OpenAI CEO Sam Altman’s home appears to have been the target of a second attack Sunday morning, a mere two days after a 20-year-old man allegedly threw a Molotov cocktail at the property, The Standard has learned.

The San Francisco Police Department announced (opens in new tab) the arrest of two suspects, Amanda Tom, 25, and Muhamad Tarik Hussein, 23, who were booked for negligent discharge.

It appears that, if measured by deed, Mr. Altman may be in contention for the title of most hated business executive in the country.

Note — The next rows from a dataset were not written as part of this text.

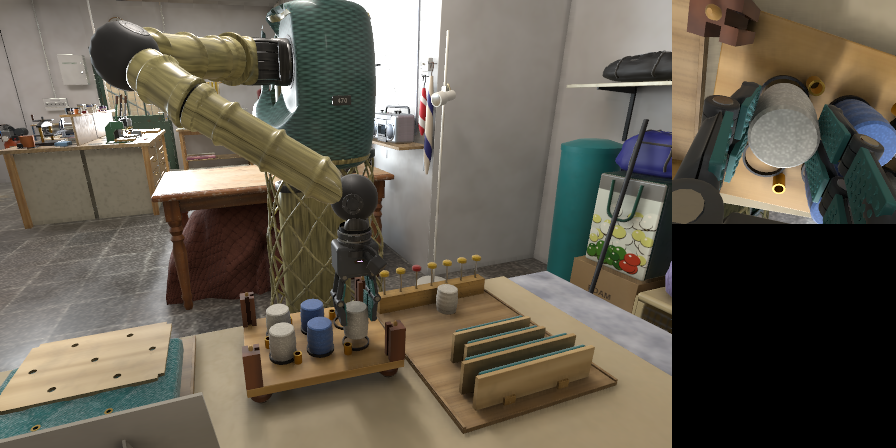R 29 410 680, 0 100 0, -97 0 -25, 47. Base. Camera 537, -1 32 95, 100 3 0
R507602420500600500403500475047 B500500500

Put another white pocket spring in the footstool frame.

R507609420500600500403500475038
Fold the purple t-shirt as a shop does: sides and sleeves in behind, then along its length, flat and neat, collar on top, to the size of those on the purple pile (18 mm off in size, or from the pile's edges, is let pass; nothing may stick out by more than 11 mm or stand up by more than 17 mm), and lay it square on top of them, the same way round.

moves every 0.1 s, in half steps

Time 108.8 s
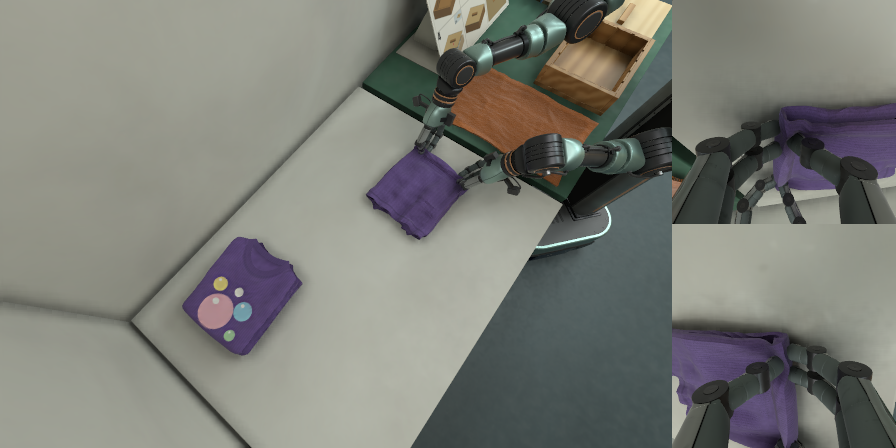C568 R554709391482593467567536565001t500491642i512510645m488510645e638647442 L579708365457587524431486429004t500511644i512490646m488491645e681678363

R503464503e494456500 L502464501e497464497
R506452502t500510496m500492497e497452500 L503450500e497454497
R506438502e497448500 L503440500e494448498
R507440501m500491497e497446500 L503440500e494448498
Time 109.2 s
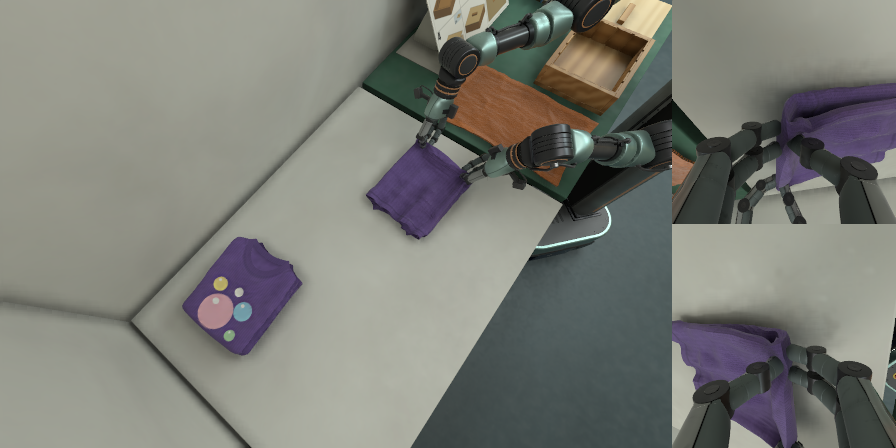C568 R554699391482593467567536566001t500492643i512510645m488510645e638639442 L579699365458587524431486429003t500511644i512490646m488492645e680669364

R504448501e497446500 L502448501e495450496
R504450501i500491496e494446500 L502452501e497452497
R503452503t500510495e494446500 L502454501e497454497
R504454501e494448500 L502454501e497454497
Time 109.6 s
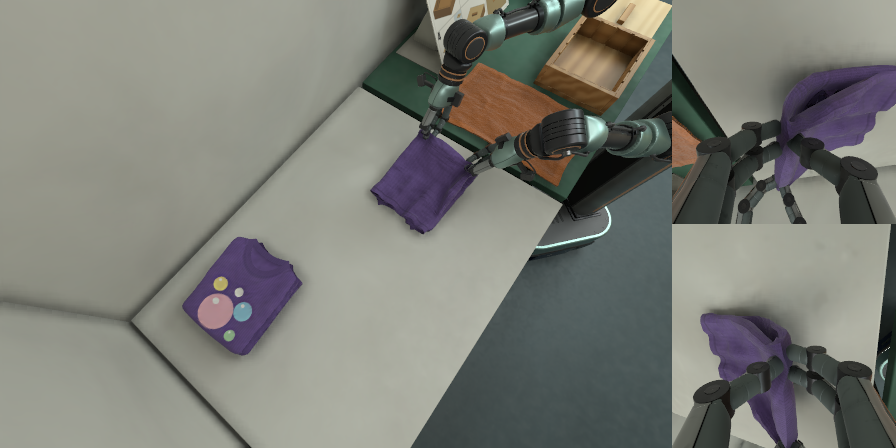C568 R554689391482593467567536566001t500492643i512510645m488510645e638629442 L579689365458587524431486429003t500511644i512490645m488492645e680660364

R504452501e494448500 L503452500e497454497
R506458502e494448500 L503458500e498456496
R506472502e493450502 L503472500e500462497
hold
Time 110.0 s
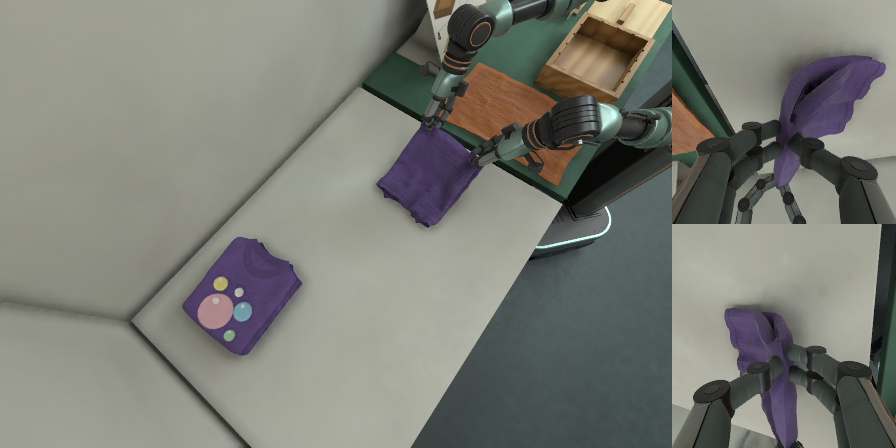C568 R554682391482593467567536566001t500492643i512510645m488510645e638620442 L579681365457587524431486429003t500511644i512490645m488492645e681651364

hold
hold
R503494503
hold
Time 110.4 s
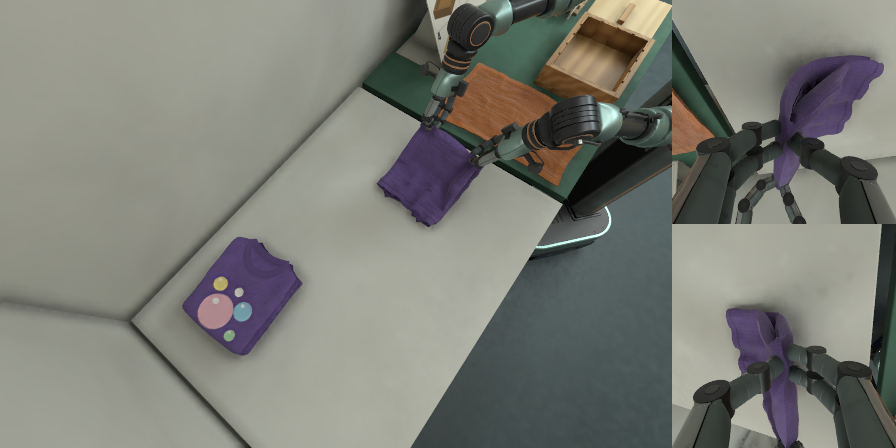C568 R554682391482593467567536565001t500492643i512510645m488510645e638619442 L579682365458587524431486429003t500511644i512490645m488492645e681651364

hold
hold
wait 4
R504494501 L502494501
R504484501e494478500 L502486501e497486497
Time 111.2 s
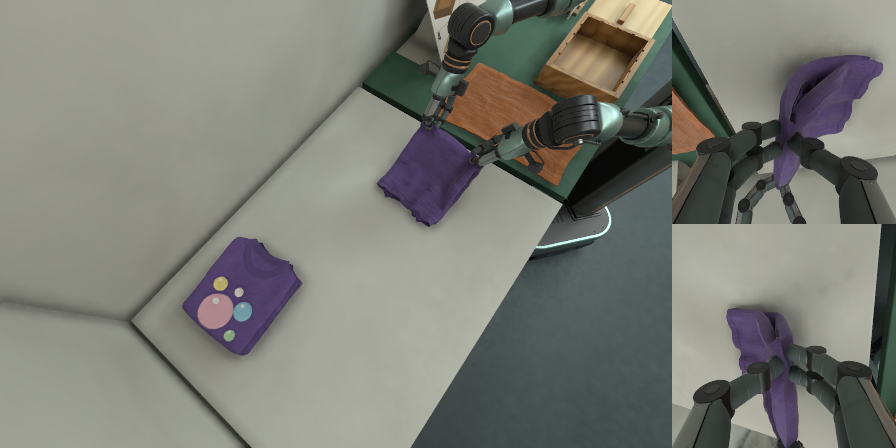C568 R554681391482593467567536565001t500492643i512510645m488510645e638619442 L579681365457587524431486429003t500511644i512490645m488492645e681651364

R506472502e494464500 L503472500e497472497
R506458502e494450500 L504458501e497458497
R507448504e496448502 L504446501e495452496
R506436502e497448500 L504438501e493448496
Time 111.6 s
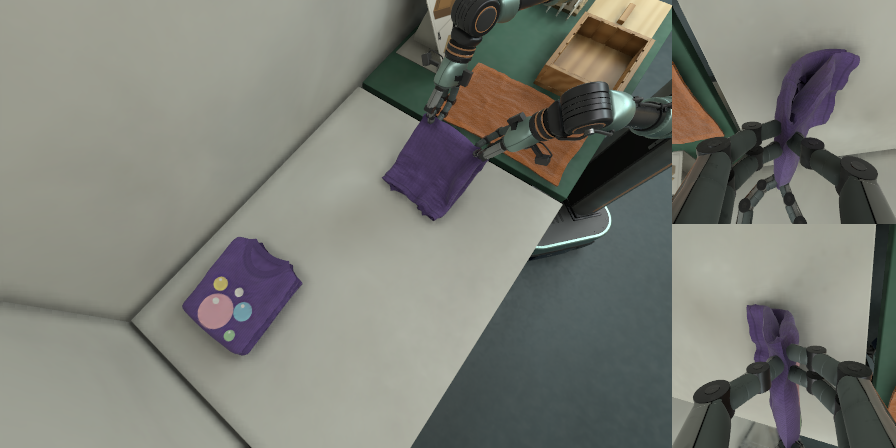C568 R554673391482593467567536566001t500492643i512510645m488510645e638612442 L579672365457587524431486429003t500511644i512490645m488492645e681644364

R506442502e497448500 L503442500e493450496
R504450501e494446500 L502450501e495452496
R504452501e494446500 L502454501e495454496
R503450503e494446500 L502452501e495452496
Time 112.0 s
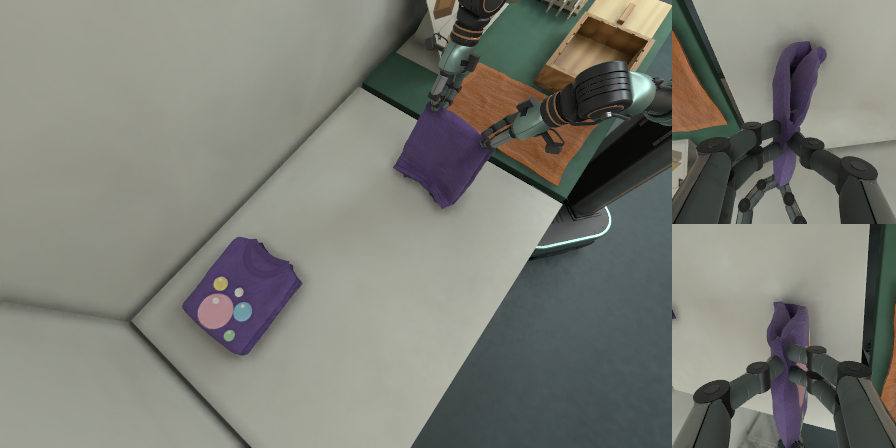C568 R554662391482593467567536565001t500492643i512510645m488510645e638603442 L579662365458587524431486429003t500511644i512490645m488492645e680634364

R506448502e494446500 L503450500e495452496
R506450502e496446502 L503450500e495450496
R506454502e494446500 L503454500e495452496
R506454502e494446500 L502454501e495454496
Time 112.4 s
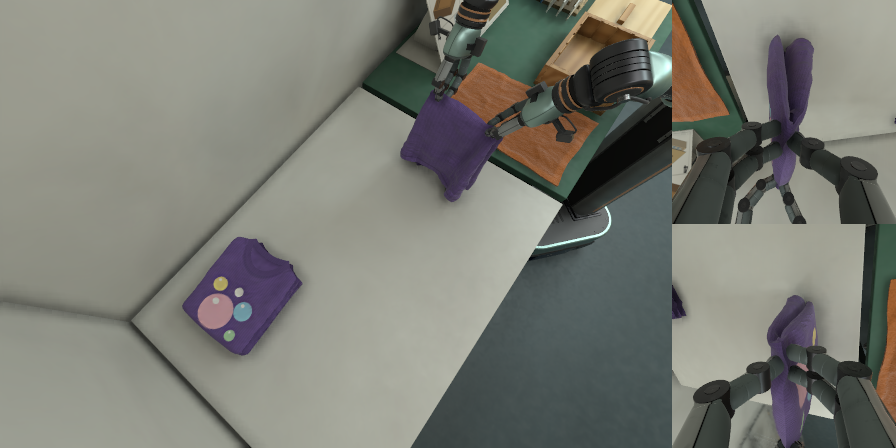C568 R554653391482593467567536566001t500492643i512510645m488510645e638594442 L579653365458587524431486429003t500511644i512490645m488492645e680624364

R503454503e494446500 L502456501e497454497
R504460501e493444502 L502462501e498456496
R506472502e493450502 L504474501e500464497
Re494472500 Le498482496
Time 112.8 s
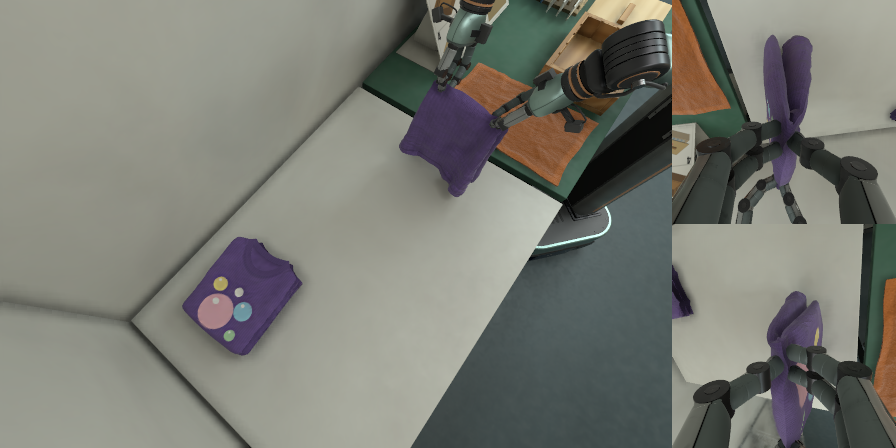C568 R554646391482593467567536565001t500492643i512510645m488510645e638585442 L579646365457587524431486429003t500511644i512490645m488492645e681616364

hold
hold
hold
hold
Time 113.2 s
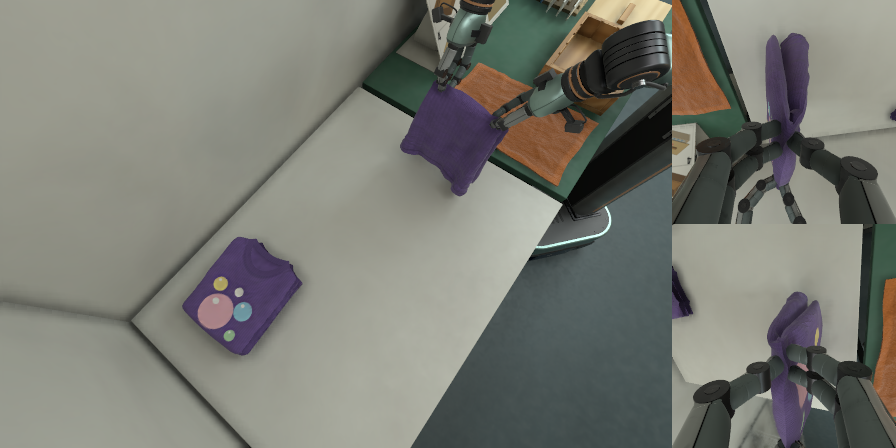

Unless I am profoundly misinformed about the base rate of assassination attempts on tech CEOs, it appears AI anxiety has apparently reached a precipitation point among American youth, to the point where discontent is crystalizing into direct action. I've seen this in my personal life. My youngest brother is a bright kid - top of his class, eagle scout, 1400+ on his SATs as a junior, the whole shebang. He's completely given up on his original goal of going to college for something software-related, and he's not only adrift about what he's going to do with his future, but he's angry about it. I hope he has a support network sufficient to keep him on the right track, but I don't like what I see.

I'm not exactly old, but I'm sure as hell not young either. For those of you who are 25 or under, what does it feel like on the ground right now?

I'm going to bring this up just because its in the back of my mind and I'm going to reserve some small amount of probability for it.

But I can imagine the scenario where Sam himself arranges for these (pretty ineffective, obviously) attacks against his home as a counter to the bad press and to make sure he keeps his grasp on power, as he's already been ousted once.

Yes, it's implausible that he'd pull a Jussie Smollet, it is VASTLY more likely to be actual random violence. But I have enough distrust for Altman that I think he'd be willing to do something like this, especially if it carried minimal risk of personal harm.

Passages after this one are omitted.